The Art of Pre-Grieving

Aug 29, 2012

The art of pre-grieving is one I learned from my dad. Because he was afraid to die.

My dad was 43 when I was born. Born in 1919, Dad was from a time where a long life was not assumed. His sister, Alma, died of scarlet fever when she was 6. His parents both died in their early 50’s when he was in the Pacific during WWII. The youngest 0f 6, he watched several of his older brothers die of heart disease.

There was often talk when I was growing up about how long my dad would live and how we should grieve for him. On walks on the beach or over wine when we got older he would tell us,

“Not to grieve or be sad but please think of me every now and then.”

His comments made me mad – I would grieve if I want to I would tell him (typical stubborn Jen) but I also knew, even as a young girl, this was his way of searching for immortality – please remember me. Please remember me.

I didn’t know these conversations were teaching to me to “pre- grieve” until Dad got pancreatic cancer 7 years ago. After my dad told me the news I later wrote,

 I almost say, ”You’re kidding,” but I only allow myself a fifth of a second of denial before slap!  Gut-clenched, iron-lunged, acid esophagus: so this is how my dad’s life will end.

“So this is how my dad’s life will end” points to this pre-grieving I’m trying to define – this sense of digesting the end. His end. Any end.

This may sound macabre but honestly, for whatever reason, it’s turned into a mighty gift. Here’s why:

  • It reminds you that while we think life is fixed, that we arrive and depart, that is an illusion. We are always in transition, always experiencing change. ALWAYS. When you open to grief as it arrives, even though technically there is “nothing to grieve yet,” you open to this weirdly fluid, fascinating ever-changing parade called life.  Pre-grieving certainly prevents boredom.
  • It ups your gratitude. Say you are walking in the woods, listening to Keep Me in Your Heart by Warren Zevon (written when he was dying), and you find yourself sobbing. You don’t tell yourself “But Dad is still here,” you go ahead and sob. Images and feelings pass through you in no particular order, a satisfying jumble, they crest and subside. You blow your nose on the sleeve of your fleece jacket.
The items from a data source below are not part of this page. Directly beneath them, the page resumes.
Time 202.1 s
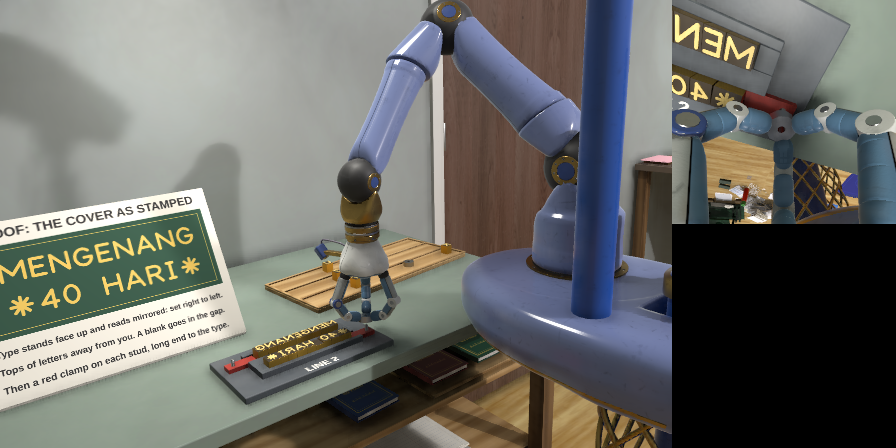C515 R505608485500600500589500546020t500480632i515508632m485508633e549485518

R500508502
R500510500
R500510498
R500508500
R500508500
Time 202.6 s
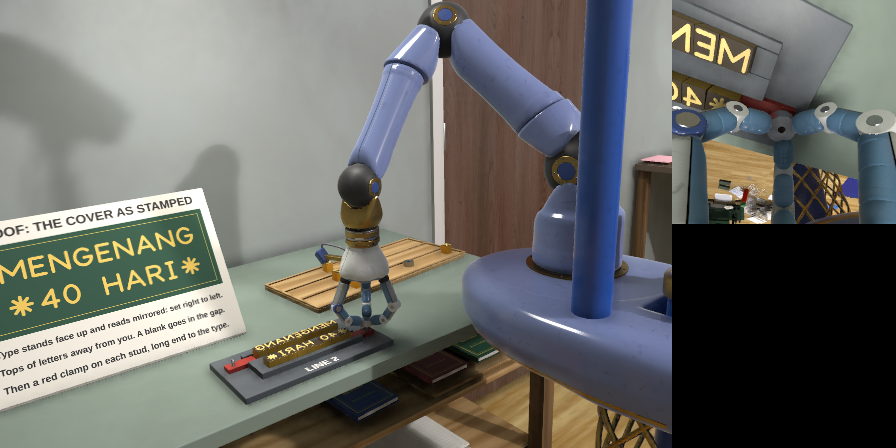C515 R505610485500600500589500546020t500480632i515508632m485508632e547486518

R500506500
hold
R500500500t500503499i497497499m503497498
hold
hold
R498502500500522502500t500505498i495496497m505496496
You go home and call him (God I wish this was still possible yet even still) and you are so grateful you can hear his voice, make small talk about the stock market. Hell yes, you get a bit graspy with your gratitude but so what? Your heart is open. You are here.
  • You get far less caught up in your puffy self-importance at the same time you yearn into your true potential. You must live in the way that brings you happiness. You take action and let go of the results.
  • Finally, pre-grieving makes you look younger. Crying is good for your soul’s complexion. You have to do it to know what I mean.
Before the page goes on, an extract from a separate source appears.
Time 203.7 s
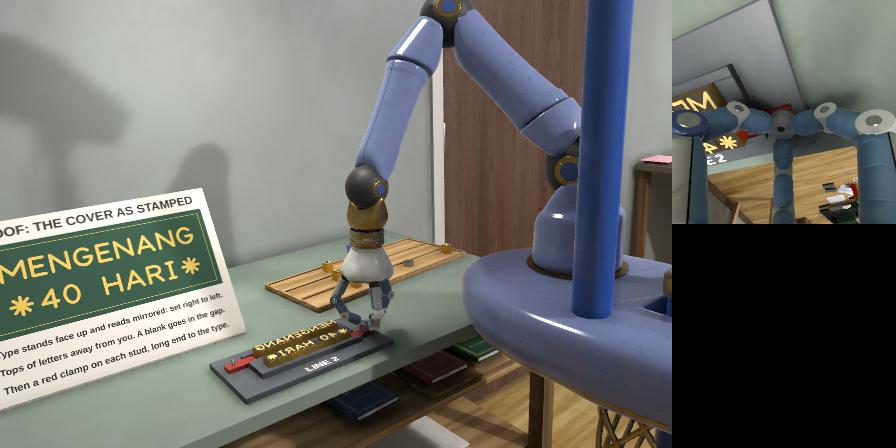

The idea of pre- grieving might be splitting hairs – all grieving, you might say, is grieving, whether the grief has happened or is anticipated. That is true. Yet I find we like to play mind games with ourselves about pain – to cut it off until we must feel it – and perhaps when we do, we shut off life.

We are life. The only thing I know for sure is the more I can be in life, the less regrets I have. If that means blowing my nose on my fleece, so be it.

Do you pre-grieve? Is this distinction helpful? Do tell.